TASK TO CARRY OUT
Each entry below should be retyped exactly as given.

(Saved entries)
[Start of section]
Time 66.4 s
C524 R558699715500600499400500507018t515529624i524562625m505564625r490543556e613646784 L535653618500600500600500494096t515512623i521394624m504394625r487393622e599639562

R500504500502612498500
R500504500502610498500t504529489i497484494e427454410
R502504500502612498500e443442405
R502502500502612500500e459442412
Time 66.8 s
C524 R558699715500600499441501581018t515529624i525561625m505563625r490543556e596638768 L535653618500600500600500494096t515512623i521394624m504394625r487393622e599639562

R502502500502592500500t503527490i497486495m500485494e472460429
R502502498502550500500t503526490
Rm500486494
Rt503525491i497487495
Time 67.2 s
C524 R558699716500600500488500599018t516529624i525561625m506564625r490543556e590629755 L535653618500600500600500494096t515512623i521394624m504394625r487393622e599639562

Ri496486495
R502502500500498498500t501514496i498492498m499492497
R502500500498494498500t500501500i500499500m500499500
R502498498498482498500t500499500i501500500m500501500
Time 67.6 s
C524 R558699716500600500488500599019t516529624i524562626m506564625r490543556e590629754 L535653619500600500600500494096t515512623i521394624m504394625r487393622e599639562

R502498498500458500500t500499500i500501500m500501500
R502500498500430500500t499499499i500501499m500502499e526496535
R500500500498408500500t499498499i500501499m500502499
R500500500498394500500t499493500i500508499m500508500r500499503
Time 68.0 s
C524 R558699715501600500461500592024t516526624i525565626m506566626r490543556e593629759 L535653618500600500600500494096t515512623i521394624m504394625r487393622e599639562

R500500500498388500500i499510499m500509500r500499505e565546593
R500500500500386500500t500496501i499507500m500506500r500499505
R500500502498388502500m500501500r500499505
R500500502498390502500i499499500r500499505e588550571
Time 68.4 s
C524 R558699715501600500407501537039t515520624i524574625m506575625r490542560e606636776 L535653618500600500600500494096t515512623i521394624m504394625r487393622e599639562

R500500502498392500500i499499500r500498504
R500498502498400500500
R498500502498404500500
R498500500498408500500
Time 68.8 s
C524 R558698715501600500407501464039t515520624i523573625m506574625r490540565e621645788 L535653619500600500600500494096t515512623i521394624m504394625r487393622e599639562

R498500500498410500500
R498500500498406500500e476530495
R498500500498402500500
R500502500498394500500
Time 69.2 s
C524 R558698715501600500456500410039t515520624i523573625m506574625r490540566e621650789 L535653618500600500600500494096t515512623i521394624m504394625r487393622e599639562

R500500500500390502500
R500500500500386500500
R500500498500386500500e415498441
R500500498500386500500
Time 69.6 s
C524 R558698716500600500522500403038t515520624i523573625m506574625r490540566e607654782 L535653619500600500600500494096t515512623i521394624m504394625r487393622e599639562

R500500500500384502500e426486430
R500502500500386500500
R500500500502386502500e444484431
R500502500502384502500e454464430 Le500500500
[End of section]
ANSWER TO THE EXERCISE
Time 66.4 s
C524 R558699715500600499400500507018t515529624i524562625m505564625r490543556e613646784 L535653618500600500600500494096t515512623i521394624m504394625r487393622e599639562

R500504500502612498500
R500504500502610498500t504529489i497484494e427454410
R502504500502612498500e443442405
R502502500502612500500e459442412
Time 66.8 s
C524 R558699715500600499441501581018t515529624i525561625m505563625r490543556e596638768 L535653618500600500600500494096t515512623i521394624m504394625r487393622e599639562

R502502500502592500500t503527490i497486495m500485494e472460429
R502502498502550500500t503526490
Rm500486494
Rt503525491i497487495
Time 67.2 s
C524 R558699716500600500488500599018t516529624i525561625m506564625r490543556e590629755 L535653618500600500600500494096t515512623i521394624m504394625r487393622e599639562

Ri496486495
R502502500500498498500t501514496i498492498m499492497
R502500500498494498500t500501500i500499500m500499500
R502498498498482498500t500499500i501500500m500501500
Time 67.6 s
C524 R558699716500600500488500599019t516529624i524562626m506564625r490543556e590629754 L535653619500600500600500494096t515512623i521394624m504394625r487393622e599639562

R502498498500458500500t500499500i500501500m500501500
R502500498500430500500t499499499i500501499m500502499e526496535
R500500500498408500500t499498499i500501499m500502499
R500500500498394500500t499493500i500508499m500508500r500499503
Time 68.0 s
C524 R558699715501600500461500592024t516526624i525565626m506566626r490543556e593629759 L535653618500600500600500494096t515512623i521394624m504394625r487393622e599639562

R500500500498388500500i499510499m500509500r500499505e565546593
R500500500500386500500t500496501i499507500m500506500r500499505
R500500502498388502500m500501500r500499505
R500500502498390502500i499499500r500499505e588550571
Time 68.4 s
C524 R558699715501600500407501537039t515520624i524574625m506575625r490542560e606636776 L535653618500600500600500494096t515512623i521394624m504394625r487393622e599639562

R500500502498392500500i499499500r500498504
R500498502498400500500
R498500502498404500500
R498500500498408500500
Time 68.8 s
C524 R558698715501600500407501464039t515520624i523573625m506574625r490540565e621645788 L535653619500600500600500494096t515512623i521394624m504394625r487393622e599639562

R498500500498410500500
R498500500498406500500e476530495
R498500500498402500500
R500502500498394500500
Time 69.2 s
C524 R558698715501600500456500410039t515520624i523573625m506574625r490540566e621650789 L535653618500600500600500494096t515512623i521394624m504394625r487393622e599639562

R500500500500390502500
R500500500500386500500
R500500498500386500500e415498441
R500500498500386500500
Time 69.6 s
C524 R558698716500600500522500403038t515520624i523573625m506574625r490540566e607654782 L535653619500600500600500494096t515512623i521394624m504394625r487393622e599639562

R500500500500384502500e426486430
R500502500500386500500
R500500500502386502500e444484431
R500502500502384502500e454464430 Le500500500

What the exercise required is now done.